私も、体操歴は長いのだけれど、このたびチェックをうけて、いくつかダメ出しをされた。やっぱりきてよかった。

小山内体操をチェック!

朝7時体操開始。
オンドルの大部屋は、真ん中に通路をはさみ、両側にウナギの寝床式に畳敷きの床が続く。 そこに各々ゴロリと横になる。
誰もが参加自由。中西さんが逗留する期間に訪れる湯治客もいるようだ。
一般の湯治客も飛び入り自由で、今日は某巨匠カメラマンと助手さんが参加している。
まずは柔軟体操から。

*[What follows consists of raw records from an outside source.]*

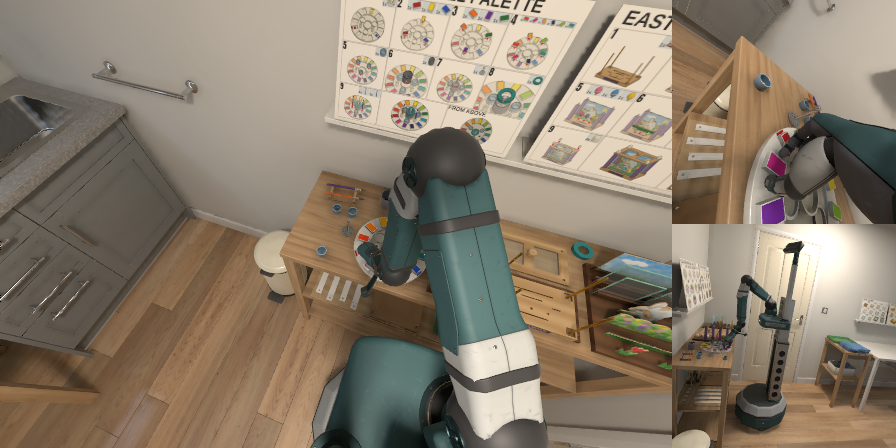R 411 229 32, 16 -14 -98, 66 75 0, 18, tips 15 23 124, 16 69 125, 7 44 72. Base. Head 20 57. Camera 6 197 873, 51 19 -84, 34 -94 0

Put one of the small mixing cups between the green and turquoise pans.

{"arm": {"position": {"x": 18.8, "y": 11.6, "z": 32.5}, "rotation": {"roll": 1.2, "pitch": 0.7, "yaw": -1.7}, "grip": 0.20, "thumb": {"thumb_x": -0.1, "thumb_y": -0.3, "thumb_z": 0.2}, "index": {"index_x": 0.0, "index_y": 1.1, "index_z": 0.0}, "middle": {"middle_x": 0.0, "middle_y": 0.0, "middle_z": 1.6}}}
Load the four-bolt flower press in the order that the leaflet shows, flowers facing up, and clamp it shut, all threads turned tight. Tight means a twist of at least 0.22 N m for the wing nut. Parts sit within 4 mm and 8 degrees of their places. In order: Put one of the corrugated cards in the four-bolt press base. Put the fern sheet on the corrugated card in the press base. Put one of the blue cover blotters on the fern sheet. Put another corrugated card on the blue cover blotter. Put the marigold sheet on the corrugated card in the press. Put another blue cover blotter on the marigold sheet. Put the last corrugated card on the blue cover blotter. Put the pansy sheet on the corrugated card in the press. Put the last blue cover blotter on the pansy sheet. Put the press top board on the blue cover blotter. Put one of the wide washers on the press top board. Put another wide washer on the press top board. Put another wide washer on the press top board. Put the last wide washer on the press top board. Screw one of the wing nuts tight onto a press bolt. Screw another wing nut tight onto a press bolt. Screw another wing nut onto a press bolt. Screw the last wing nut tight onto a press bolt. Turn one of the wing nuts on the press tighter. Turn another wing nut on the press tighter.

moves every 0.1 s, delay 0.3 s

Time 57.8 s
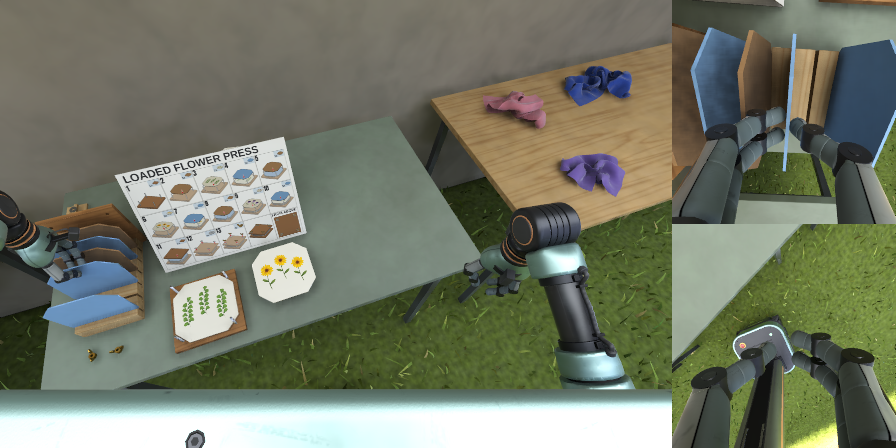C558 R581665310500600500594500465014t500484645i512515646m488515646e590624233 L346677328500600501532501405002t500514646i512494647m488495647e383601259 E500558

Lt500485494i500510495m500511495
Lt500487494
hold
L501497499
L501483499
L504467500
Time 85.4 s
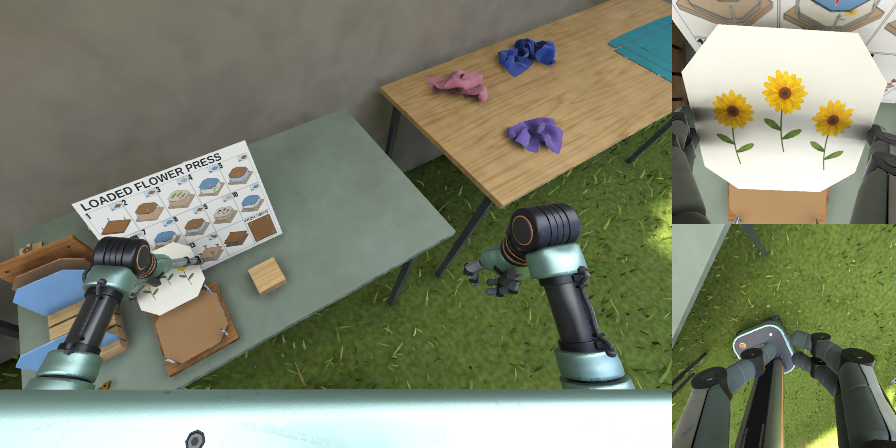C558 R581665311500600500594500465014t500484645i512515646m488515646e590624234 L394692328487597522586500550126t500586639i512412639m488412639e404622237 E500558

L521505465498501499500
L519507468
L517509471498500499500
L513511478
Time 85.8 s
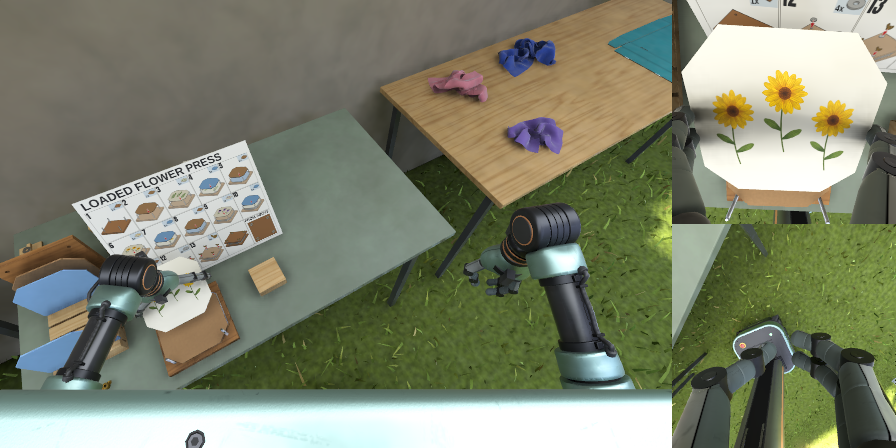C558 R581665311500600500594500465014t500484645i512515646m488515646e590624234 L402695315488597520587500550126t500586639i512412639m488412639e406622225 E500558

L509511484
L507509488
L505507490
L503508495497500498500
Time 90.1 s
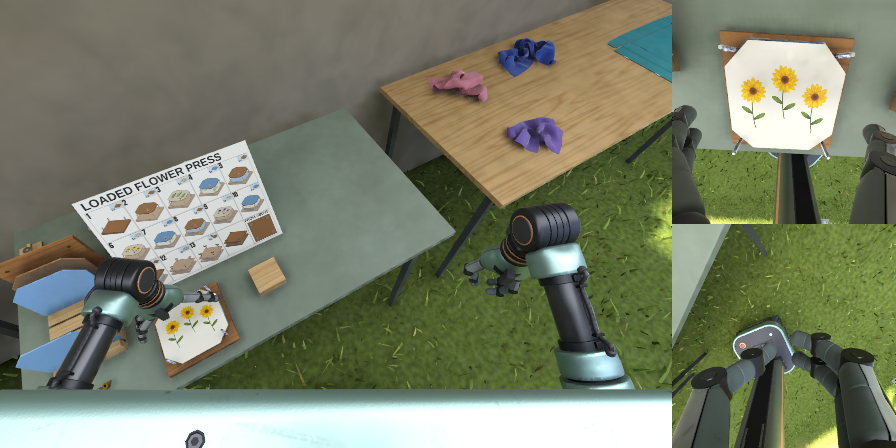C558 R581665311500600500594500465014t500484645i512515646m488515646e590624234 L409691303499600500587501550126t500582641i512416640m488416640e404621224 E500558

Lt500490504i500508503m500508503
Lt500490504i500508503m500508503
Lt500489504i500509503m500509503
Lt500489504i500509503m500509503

中西さんが大きな声で足指から腕、肩、首、ふだん動かさないような部位を丁寧にほぐすように指示する。
イテテ・・・巨匠カメラマンが悲鳴を上げると、中西さんはすかさず近寄って励まし、サポートする。
私も懸命についていく。
地熱の畳があたたかいので、たちまち汗ビショッリだ。
1時間ほどでからだがほぐれたら、2人一組で、1人なら奥の棚に足を固定して、小山内体操を行う。
私は、背そらしの体操が苦手だ。
チェックしてもらうと、パッと背そらしをして、うつぶせに倒れたら、顔を横にむけるところ、まっすぐにおろしていた。だから顔が苦しかった。注意された通り、顔を横向きにすると、ぐんと楽になる。両手もパッと上がるようになった。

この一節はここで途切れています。